UC Berkeley stressed that this week’s notice in the Federal Register is just one step in the lengthy NAGPRA process. Citing federal repatriation law, the notice says tribes — namely those with historical or present-day ties to the Bay Area — have 30 days to file claims for the human remains.

If the repatriation is ultimately completed, the school would no longer have the unwelcome distinction of holding more Native American remains than any other institution in the country, according to the National NAGPRA Program within the National Park Service. Based on federal data from Sept. 30, the Ohio History Connection, a museum and research center in Columbus, would have the most.

Tribes, especially in California, have for decades expressed frustrations with UC Berkeley’s handling of their repatriation requests. In the past, the university stalled or challenged tribal groups’ efforts to make claims to the remains of their ancestors.

In 2018, for example, a UC Berkeley repatriation of 1,400 ancestral remains to the Santa Ynez Band of Chumash Indians, situated near the California coast, resulted in a series of missteps and delays, as ProPublica reported this year. A decade passed between the school publishing in the Federal Register its intent to repatriate the remains to the Santa Ynez Chumash and the tribe finally retrieving them in the summer of 2018.

Then, two years later, the university notified the tribe that the remains of six ancestors that should have been repatriated to them hadn’t been because they were stored in a teaching laboratory. The professor who had oversight of the laboratory said movers may have mistakenly placed the remains there years earlier when the laboratory was relocated from one campus building to another.
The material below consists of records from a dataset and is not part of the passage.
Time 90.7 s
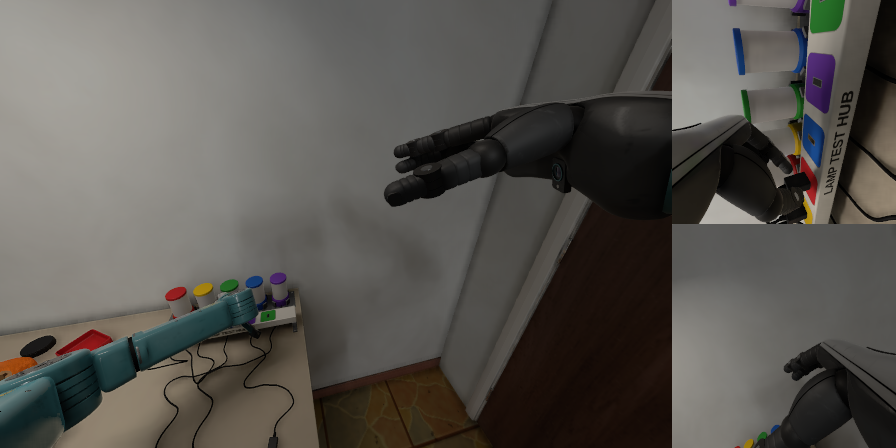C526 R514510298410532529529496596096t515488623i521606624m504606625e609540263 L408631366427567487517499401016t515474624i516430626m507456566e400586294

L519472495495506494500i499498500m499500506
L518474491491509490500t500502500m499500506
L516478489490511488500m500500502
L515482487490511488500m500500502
UC Berkeley has since pledged to change its ways in response to persistent pressure from California tribes, which led to a 2020 state audit. This spring, a letter from a group of U.S. senators that cited ProPublica’s reporting on repatriation called on the university — and four other U.S. institutions — to explain why they had been slow to complete repatriations in the 33 years since NAGPRA’s passage.

In response, Chancellor Carol Christ told lawmakers in June that the school had reformed policies and practices that had been blamed for stalling repatriations. “We are not proud of the fact that the NAGPRA eligible collection at the museum is one of the largest collections in the country and are working to address this injustice,” Christ’s letter said.

For Nijmeh, the Muwekma Ohlone chairwoman, the fact that UC Berkeley is moving closer toward repatriating the 4,440 ancestral remains and tens of thousands of items from the Bay Area is bittersweet. On the one hand, the school is showing in official documents, like the notice in the Federal Register, that it recognizes the human remains and items it collected from the Bay Area come from the aboriginal lands of the Ohlone people, she said.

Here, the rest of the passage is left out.